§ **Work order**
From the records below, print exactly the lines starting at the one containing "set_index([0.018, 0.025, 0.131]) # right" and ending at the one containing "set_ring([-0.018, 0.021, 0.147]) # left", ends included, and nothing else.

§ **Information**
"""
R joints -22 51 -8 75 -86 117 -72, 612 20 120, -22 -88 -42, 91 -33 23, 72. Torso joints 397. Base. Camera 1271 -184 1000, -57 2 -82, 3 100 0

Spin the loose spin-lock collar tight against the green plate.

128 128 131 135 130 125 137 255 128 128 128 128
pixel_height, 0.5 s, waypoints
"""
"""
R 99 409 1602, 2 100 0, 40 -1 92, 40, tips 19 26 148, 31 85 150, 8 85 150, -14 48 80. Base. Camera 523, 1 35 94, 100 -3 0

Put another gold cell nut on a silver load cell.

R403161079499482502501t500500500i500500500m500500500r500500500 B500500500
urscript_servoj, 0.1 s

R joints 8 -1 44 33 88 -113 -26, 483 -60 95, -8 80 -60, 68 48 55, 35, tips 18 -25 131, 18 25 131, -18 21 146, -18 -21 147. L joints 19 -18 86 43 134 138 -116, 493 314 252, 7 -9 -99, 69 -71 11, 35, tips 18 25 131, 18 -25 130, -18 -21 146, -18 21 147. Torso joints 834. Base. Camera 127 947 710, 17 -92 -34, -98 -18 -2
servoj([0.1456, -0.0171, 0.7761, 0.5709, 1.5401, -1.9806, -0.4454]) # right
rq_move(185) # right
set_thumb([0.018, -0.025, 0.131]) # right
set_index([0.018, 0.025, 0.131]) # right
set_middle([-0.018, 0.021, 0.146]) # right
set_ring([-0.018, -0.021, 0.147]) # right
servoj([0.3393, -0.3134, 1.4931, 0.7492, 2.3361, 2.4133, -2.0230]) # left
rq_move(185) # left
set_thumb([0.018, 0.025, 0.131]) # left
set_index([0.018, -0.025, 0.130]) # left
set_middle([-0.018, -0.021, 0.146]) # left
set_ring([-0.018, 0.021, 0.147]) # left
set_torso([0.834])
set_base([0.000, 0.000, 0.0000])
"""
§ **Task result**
set_index([0.018, 0.025, 0.131]) # right
set_middle([-0.018, 0.021, 0.146]) # right
set_ring([-0.018, -0.021, 0.147]) # right
servoj([0.3393, -0.3134, 1.4931, 0.7492, 2.3361, 2.4133, -2.0230]) # left
rq_move(185) # left
set_thumb([0.018, 0.025, 0.131]) # left
set_index([0.018, -0.025, 0.130]) # left
set_middle([-0.018, -0.021, 0.146]) # left
set_ring([-0.018, 0.021, 0.147]) # left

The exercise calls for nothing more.